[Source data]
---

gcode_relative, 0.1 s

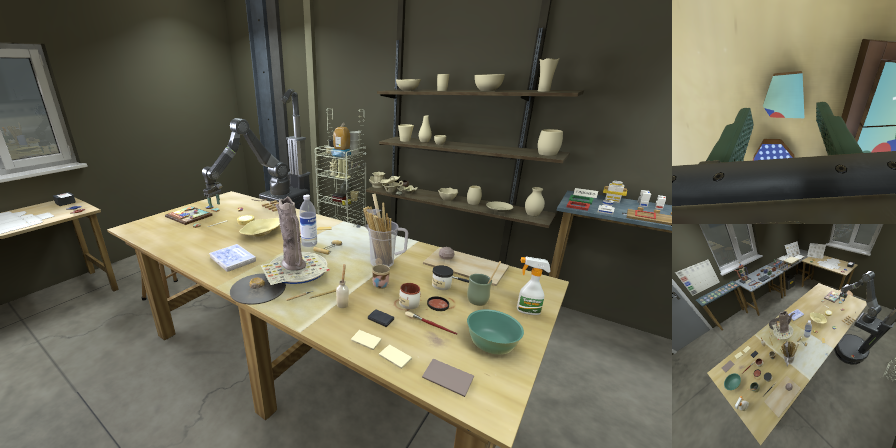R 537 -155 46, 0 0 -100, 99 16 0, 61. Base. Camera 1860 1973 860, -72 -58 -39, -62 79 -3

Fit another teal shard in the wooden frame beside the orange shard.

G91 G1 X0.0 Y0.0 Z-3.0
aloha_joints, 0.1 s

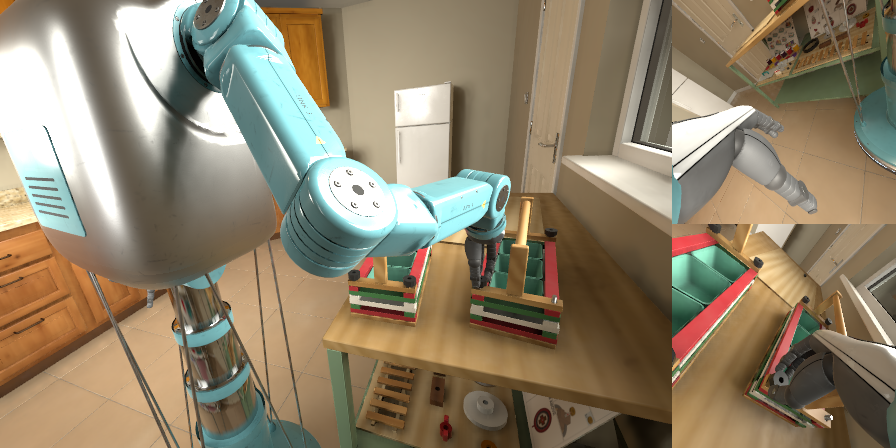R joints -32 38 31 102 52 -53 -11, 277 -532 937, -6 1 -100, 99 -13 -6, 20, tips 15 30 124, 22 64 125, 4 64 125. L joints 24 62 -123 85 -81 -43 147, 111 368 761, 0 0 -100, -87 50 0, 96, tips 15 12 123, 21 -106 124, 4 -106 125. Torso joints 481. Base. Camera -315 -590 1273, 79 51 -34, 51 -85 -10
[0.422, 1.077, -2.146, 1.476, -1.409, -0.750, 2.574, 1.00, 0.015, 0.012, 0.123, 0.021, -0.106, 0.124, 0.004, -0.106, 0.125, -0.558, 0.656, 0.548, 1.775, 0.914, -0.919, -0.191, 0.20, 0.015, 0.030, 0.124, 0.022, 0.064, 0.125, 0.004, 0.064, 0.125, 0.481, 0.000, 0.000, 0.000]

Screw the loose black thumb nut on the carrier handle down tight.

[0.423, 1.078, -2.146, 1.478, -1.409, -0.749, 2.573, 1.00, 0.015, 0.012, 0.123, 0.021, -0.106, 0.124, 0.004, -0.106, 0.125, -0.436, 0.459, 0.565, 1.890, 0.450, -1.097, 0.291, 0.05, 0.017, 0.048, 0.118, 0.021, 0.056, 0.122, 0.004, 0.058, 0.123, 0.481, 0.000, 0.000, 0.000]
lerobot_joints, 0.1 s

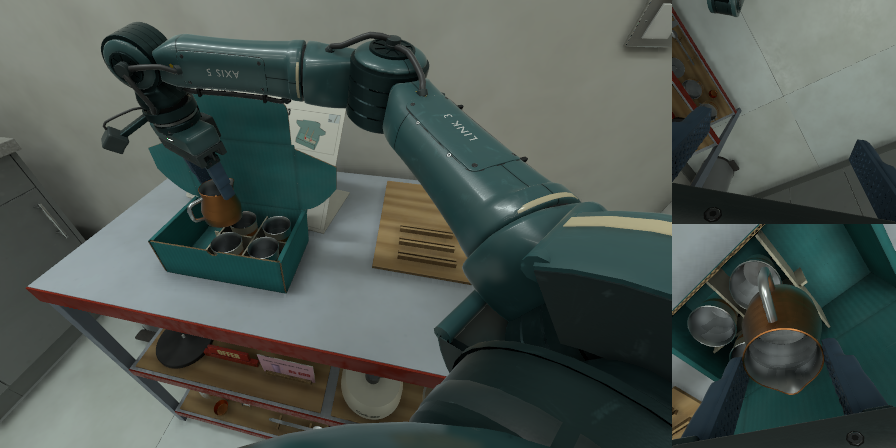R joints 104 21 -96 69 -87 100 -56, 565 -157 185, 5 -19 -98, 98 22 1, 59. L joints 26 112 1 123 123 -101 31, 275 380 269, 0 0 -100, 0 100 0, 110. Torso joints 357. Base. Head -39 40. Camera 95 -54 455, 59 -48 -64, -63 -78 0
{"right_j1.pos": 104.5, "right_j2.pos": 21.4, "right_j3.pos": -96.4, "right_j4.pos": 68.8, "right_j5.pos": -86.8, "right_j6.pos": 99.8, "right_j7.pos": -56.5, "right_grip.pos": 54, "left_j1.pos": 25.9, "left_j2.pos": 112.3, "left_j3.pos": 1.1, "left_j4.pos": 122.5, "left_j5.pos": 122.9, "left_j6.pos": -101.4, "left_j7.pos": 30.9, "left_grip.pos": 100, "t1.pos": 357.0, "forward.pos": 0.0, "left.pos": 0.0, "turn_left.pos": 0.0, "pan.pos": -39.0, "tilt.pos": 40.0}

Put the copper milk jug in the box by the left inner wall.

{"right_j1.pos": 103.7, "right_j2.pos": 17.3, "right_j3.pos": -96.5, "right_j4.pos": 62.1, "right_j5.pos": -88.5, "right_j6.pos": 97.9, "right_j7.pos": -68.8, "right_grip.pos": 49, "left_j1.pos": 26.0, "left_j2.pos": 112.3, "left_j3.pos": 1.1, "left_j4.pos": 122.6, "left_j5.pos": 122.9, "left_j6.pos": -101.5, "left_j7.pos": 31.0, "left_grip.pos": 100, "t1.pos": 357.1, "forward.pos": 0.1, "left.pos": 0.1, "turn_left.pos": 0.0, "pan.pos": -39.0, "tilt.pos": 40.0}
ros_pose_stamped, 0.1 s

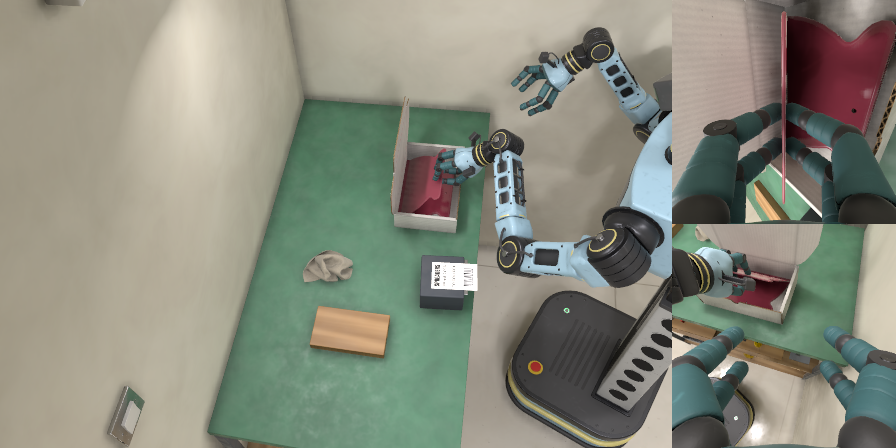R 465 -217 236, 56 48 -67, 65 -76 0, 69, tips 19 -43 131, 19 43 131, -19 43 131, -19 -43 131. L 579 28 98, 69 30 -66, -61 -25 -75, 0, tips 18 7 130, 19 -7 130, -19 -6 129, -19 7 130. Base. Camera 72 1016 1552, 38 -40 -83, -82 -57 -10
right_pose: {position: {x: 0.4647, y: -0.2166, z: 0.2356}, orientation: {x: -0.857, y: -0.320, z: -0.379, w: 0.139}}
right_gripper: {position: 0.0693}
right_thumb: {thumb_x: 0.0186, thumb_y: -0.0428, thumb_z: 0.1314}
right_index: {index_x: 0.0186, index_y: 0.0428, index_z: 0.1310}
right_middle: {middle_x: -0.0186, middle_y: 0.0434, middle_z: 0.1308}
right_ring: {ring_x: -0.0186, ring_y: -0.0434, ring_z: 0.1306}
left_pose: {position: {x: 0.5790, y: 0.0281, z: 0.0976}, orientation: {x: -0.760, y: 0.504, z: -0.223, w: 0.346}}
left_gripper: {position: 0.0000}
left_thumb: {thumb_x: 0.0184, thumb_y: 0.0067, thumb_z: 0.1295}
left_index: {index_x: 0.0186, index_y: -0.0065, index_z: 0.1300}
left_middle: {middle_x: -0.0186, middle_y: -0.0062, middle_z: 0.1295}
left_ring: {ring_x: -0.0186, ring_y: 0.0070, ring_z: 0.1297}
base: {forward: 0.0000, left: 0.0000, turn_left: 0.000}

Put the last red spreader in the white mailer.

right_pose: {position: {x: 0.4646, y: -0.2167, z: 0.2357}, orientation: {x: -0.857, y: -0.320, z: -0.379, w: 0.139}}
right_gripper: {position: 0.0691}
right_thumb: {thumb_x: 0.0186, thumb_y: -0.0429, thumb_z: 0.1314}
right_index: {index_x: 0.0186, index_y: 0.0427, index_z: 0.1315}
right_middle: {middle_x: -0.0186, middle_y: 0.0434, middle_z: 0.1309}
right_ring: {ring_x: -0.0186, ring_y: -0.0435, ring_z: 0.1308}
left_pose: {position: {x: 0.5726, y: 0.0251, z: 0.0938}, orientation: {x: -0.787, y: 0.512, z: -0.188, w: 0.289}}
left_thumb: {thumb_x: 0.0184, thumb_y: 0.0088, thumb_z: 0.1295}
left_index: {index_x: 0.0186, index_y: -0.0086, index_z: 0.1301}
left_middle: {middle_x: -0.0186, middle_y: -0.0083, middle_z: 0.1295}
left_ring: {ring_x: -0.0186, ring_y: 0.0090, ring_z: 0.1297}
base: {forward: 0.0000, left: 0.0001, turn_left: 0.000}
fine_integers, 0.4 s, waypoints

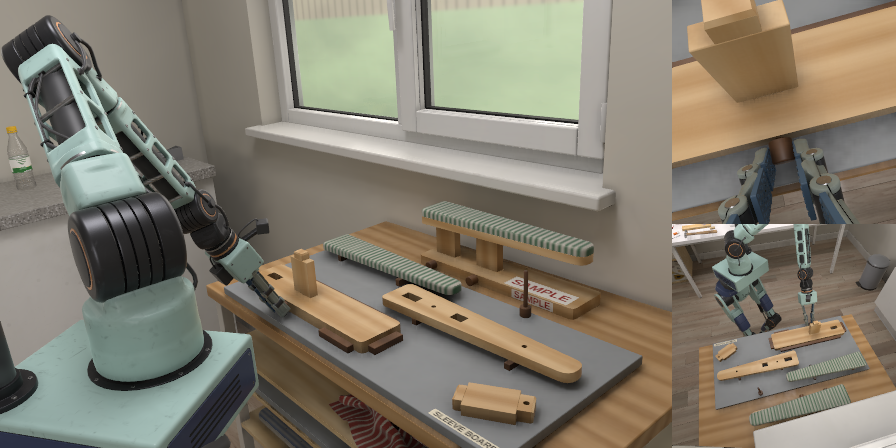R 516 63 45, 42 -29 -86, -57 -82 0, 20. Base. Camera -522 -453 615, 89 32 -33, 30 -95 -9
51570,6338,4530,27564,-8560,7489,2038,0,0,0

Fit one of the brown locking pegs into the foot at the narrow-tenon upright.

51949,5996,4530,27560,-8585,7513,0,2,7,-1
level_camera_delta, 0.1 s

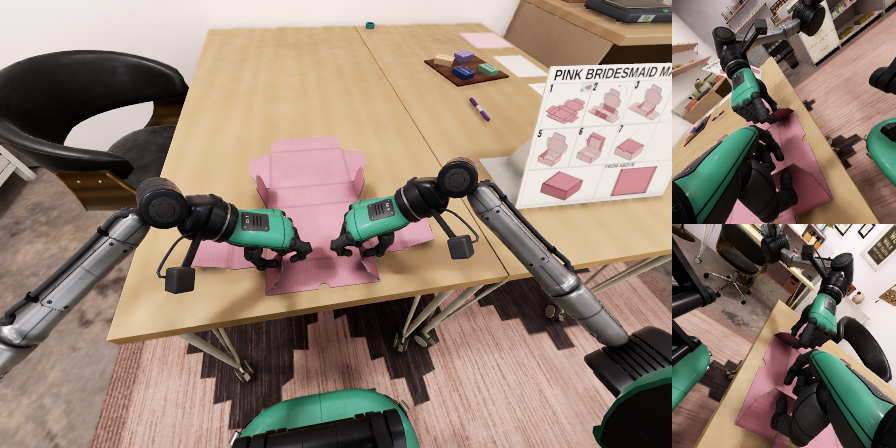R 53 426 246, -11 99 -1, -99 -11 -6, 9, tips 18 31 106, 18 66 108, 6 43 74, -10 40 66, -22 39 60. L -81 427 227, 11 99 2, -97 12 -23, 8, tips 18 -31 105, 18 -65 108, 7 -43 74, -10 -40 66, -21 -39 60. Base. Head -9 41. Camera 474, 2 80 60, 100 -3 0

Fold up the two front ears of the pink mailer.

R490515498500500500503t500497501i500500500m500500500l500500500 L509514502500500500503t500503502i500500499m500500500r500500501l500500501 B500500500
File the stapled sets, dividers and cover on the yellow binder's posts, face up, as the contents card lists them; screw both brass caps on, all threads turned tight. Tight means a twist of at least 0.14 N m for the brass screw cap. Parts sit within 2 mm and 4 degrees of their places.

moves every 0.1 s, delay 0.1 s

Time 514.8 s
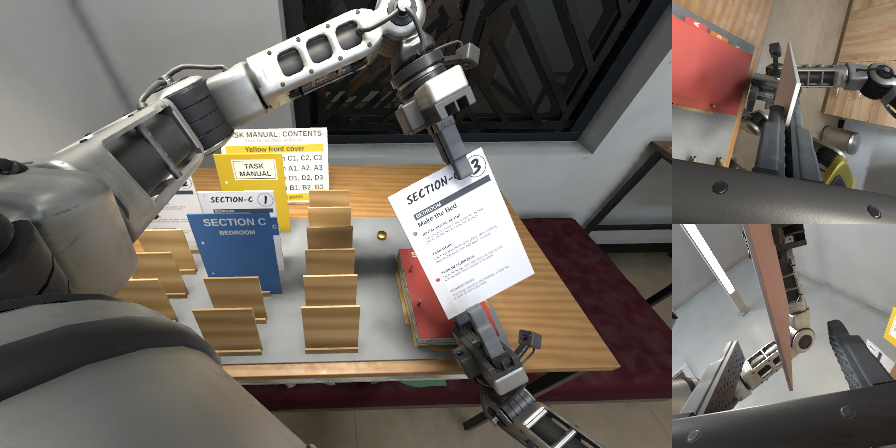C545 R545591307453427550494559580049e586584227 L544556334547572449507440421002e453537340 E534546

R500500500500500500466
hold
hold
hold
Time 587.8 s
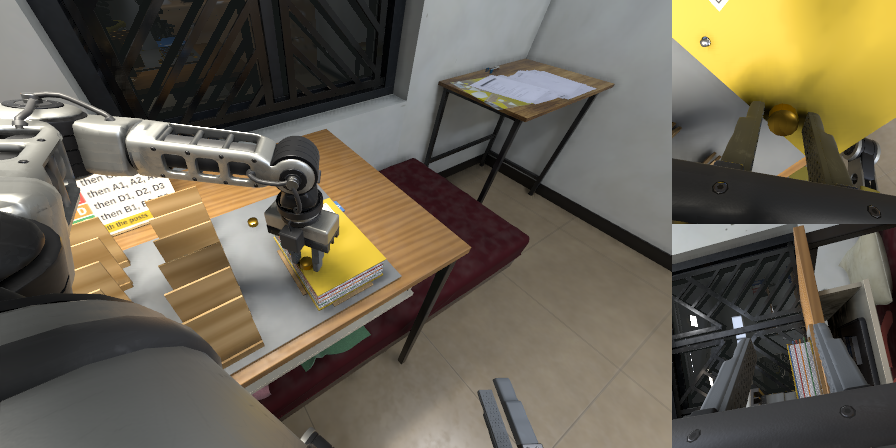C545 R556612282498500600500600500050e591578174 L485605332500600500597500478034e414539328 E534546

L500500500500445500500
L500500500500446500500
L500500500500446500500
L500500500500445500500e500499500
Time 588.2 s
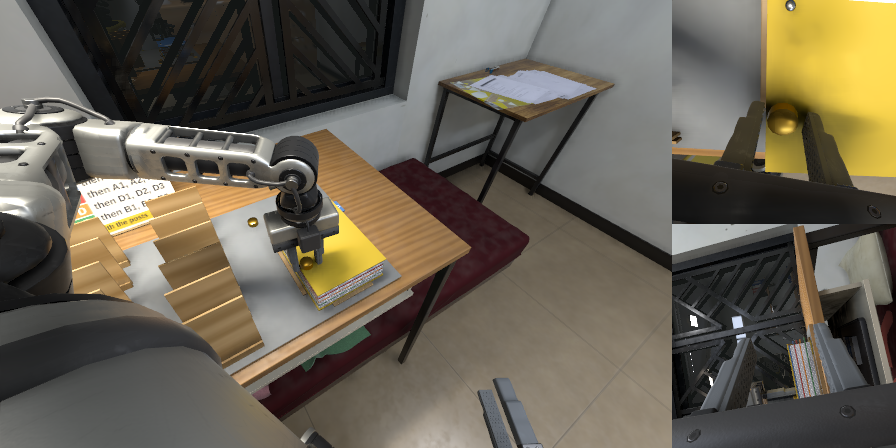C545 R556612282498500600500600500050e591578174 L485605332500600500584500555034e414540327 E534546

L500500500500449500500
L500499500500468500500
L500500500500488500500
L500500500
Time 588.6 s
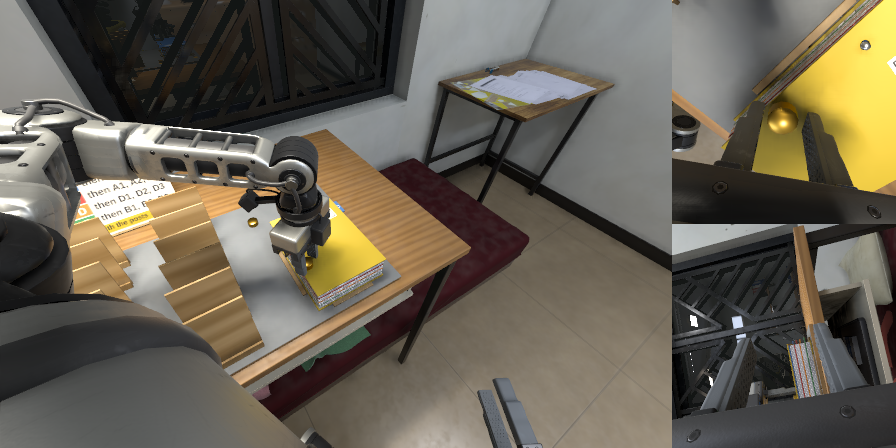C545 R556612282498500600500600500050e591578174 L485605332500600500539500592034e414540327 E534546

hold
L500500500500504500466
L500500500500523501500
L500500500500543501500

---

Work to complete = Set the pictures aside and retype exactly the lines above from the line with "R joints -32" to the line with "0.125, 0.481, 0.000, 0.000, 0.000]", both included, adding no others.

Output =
R joints -32 38 31 102 52 -53 -11, 277 -532 937, -6 1 -100, 99 -13 -6, 20, tips 15 30 124, 22 64 125, 4 64 125. L joints 24 62 -123 85 -81 -43 147, 111 368 761, 0 0 -100, -87 50 0, 96, tips 15 12 123, 21 -106 124, 4 -106 125. Torso joints 481. Base. Camera -315 -590 1273, 79 51 -34, 51 -85 -10
[0.422, 1.077, -2.146, 1.476, -1.409, -0.750, 2.574, 1.00, 0.015, 0.012, 0.123, 0.021, -0.106, 0.124, 0.004, -0.106, 0.125, -0.558, 0.656, 0.548, 1.775, 0.914, -0.919, -0.191, 0.20, 0.015, 0.030, 0.124, 0.022, 0.064, 0.125, 0.004, 0.064, 0.125, 0.481, 0.000, 0.000, 0.000]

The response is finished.